You can sign up for a 7-day free trial here and unlock the trade ideas in this report.
Stock Market Update
The Federal Reserve cut interest rates by another 0.25% in their final meeting of 2024. While that move was widely expected, investors are digesting the implications of fewer rate cuts coming in 2025. The Fed’s summary of economic projections (SEP) shows the median forecast now expecting just two additional quarter-point rate reductions for all of 2025 (table below). That’s down from three rate cuts in the prior SEP. New language in the Fed’s meeting statement around the “extent and timing” also hints at a slower pace of cuts. That follows interest rate reductions for three consecutive meetings.
Reining back expectations for additional rate cuts should come as no surprise. Recent data around key sectors like the labor market and retail sales shows the economy is humming along just fine. But at the same time, more signs are emerging that the disinflation trend since mid-2022 is stalling out. Many measures of core inflation are accelerating that I shared in this week’s Market Mosaic, while Powell stated in his post-meeting conference that the Fed’s inflation projection has “kind of fallen apart.”
Stocks plunged across the board on the news, although the major indexes might be “catching down” to the average stock. The S&P 500’s streak of more underlying index constituents declining than advancing now stands at 13 days. That points to the deterioration in the average stock seen over the past couple weeks. The percent of stocks trading above their 20-day moving average across the major exchanges now stands at just 15%. That’s the lowest level since August as you can see in the chart below.
If there’s any upside to the pullback in breadth, there are now several breadth metrics entering extremely oversold territory. Stocks don’t have to rebound just because breadth is oversold, but it’s a condition worth monitoring especially as we start a favorable seasonal stretch for the market.
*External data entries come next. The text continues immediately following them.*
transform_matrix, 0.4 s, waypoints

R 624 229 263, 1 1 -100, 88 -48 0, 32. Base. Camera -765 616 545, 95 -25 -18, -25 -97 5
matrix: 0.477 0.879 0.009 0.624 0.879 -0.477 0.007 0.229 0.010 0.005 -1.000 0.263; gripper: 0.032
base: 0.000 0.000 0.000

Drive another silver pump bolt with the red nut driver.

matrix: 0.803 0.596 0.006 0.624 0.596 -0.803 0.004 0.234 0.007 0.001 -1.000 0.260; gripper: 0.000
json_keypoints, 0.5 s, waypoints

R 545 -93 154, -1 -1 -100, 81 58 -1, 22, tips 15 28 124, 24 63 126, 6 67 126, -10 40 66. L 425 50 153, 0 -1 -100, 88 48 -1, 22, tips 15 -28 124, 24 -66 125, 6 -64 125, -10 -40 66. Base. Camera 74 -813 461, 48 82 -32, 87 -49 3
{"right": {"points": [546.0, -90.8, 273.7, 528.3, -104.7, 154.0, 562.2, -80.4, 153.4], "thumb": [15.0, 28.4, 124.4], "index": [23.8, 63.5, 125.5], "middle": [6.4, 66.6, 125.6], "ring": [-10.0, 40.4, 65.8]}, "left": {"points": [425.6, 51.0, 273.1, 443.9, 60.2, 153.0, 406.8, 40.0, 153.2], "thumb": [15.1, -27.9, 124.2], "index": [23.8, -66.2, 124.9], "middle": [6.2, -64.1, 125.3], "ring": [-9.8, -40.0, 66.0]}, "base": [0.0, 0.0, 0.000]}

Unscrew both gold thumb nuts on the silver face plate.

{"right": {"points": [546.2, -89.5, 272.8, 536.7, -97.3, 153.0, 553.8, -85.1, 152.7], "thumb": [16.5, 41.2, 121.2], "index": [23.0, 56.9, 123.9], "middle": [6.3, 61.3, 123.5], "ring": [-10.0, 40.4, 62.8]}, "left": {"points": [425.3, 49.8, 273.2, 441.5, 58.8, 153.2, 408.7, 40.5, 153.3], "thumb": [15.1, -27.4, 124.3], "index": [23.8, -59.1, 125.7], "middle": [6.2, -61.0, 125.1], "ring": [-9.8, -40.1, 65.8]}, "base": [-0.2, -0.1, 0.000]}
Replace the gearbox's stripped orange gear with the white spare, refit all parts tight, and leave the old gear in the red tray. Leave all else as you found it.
The S&P 500 has historically seen a strong second half of December, which also corresponds with the Santa Claus rally period into the New Year. Several chart setups we’re following could also benefit from a smaller pullback before breaking out, particularly in the crypto space.
Keep reading below to see:
Open ETF positions.
Open stock positions.
Chart analysis for new trade ideas.
Keep reading with a 7-day free trial
Subscribe to The Market Mosaic to keep reading this post and get 7 days of free access to the full post archives.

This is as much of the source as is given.